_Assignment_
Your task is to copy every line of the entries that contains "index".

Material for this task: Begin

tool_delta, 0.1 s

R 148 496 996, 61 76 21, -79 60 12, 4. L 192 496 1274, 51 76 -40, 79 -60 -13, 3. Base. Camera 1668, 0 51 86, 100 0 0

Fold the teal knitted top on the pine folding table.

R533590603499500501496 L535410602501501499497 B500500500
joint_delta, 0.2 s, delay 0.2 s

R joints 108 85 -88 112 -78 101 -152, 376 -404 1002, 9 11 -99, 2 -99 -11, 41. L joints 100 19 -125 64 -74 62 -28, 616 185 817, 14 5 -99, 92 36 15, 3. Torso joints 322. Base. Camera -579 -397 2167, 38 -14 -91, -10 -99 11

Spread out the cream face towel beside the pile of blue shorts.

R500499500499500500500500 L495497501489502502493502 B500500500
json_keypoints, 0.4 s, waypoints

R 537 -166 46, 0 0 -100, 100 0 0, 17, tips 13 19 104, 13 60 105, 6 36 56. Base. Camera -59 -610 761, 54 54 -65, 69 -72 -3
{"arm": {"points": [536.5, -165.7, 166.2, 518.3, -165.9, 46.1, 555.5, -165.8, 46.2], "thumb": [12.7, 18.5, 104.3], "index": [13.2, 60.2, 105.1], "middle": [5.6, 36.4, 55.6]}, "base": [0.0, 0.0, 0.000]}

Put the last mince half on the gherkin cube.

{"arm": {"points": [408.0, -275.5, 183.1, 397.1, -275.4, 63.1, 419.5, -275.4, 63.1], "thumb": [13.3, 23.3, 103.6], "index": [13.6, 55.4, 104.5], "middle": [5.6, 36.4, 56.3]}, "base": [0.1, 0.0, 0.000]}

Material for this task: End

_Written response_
{"arm": {"points": [536.5, -165.7, 166.2, 518.3, -165.9, 46.1, 555.5, -165.8, 46.2], "thumb": [12.7, 18.5, 104.3], "index": [13.2, 60.2, 105.1], "middle": [5.6, 36.4, 55.6]}, "base": [0.0, 0.0, 0.000]}
{"arm": {"points": [408.0, -275.5, 183.1, 397.1, -275.4, 63.1, 419.5, -275.4, 63.1], "thumb": [13.3, 23.3, 103.6], "index": [13.6, 55.4, 104.5], "middle": [5.6, 36.4, 56.3]}, "base": [0.1, 0.0, 0.000]}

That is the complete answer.